A car moving towards an approaching bike. The bike is moving with a velocity `30ms^(-1)`. Frequency of horn sounded by the car is 100 Hz, while it is observed by bike rider as 120 Hz. The actual duration of horn is 6 s. Find the time interval for which the bike rider hears it. (Take velocity of sound in air as `330ms^(-1)`)
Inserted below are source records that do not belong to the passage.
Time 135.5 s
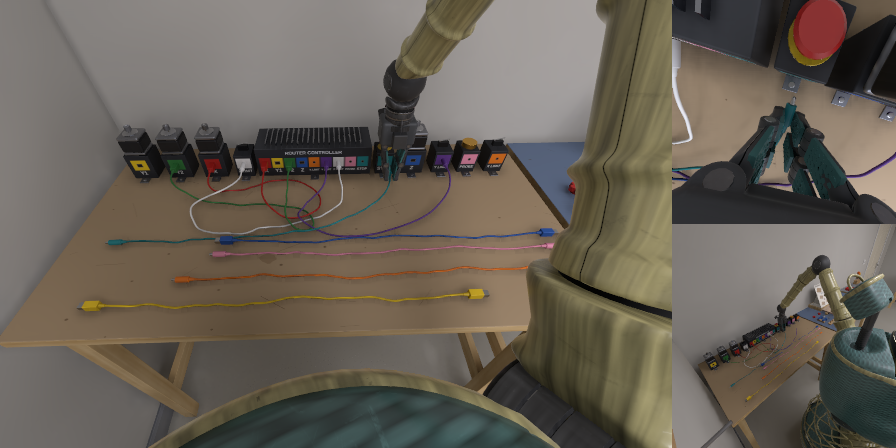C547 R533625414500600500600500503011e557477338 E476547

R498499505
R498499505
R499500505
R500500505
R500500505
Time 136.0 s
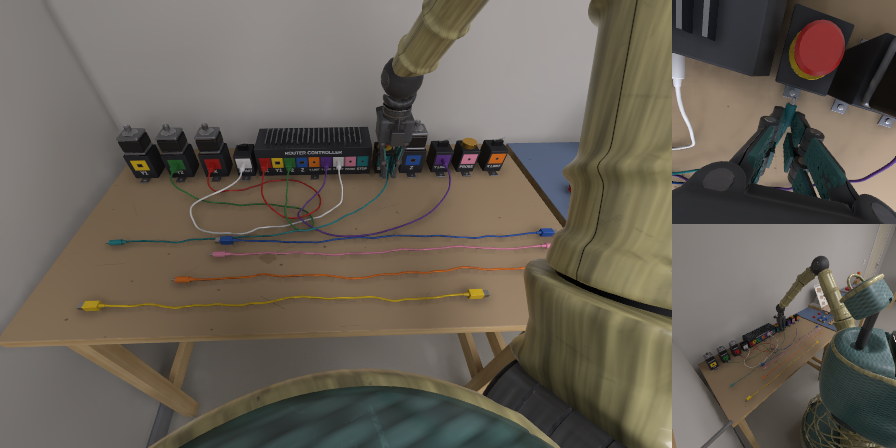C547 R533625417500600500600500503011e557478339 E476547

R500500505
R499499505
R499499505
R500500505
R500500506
To solve the problem, we need to find the time interval for which the bike rider hears the horn of the car. We will use the concept of apparent frequency and the relationship between distance, speed, and time. ### Step-by-Step Solution: 1. **Identify Given Values:** - Frequency of the horn (fs) = 100 Hz - Observed frequency (fo) = 120 Hz - Velocity of the bike (vb) = 30 m/s (towards the car) - Velocity of sound in air (v) = 330 m/s - Actual duration of the horn (t) = 6 s 2. **Use the Formula for Apparent Frequency:** The formula for apparent frequency when both the source and observer are moving is given by: \[ f_o = \frac{v + v_o}{v - v_s} f_s \] Where: - \( f_o \) = observed frequency - \( f_s \) = source frequency - \( v \) = speed of sound in air - \( v_o \) = speed of the observer (bike) - \( v_s \) = speed of the source (car) Here, since the bike is moving towards the car, we take \( v_o \) as positive. We need to find \( v_s \) (the speed of the car). 3. **Substituting Known Values:** Substituting the known values into the formula: \[ 120 = \frac{330 + 30}{330 - v_s} \cdot 100 \] 4. **Simplifying the Equation:** Rearranging the equation to isolate \( v_s \): \[ 120(330 - v_s) = 100(360) \] \[ 120 \cdot 330 - 120 v_s = 36000 \] \[ 39600 - 120 v_s = 36000 \] \[ 120 v_s = 39600 - 36000 \] \[ 120 v_s = 3600 \] \[ v_s = \frac{3600}{120} = 30 \text{ m/s} \] 5. **Calculate the Distance Traveled by Sound:** The distance traveled by the sound during the time the horn is sounded is: \[ d = v \cdot t = 330 \cdot 6 = 1980 \text{ m} \] 6. **Calculate the Time for Which the Biker Hears the Horn:** The distance traveled by the sound can also be expressed in terms of the time \( T \) the biker hears the sound: \[ d = v \cdot T \] The biker is moving towards the car at 30 m/s, and the sound is also moving towards him at 330 m/s. The effective speed of sound relative to the biker is: \[ v_{effective} = v + v_b = 330 + 30 = 360 \text{ m/s} \] Now, we can find the time \( T \): \[ 1980 = 360 \cdot T \] \[ T = \frac{1980}{360} = 5.5 \text{ seconds} \] ### Final Answer: The time interval for which the bike rider hears the horn is **5.5 seconds**.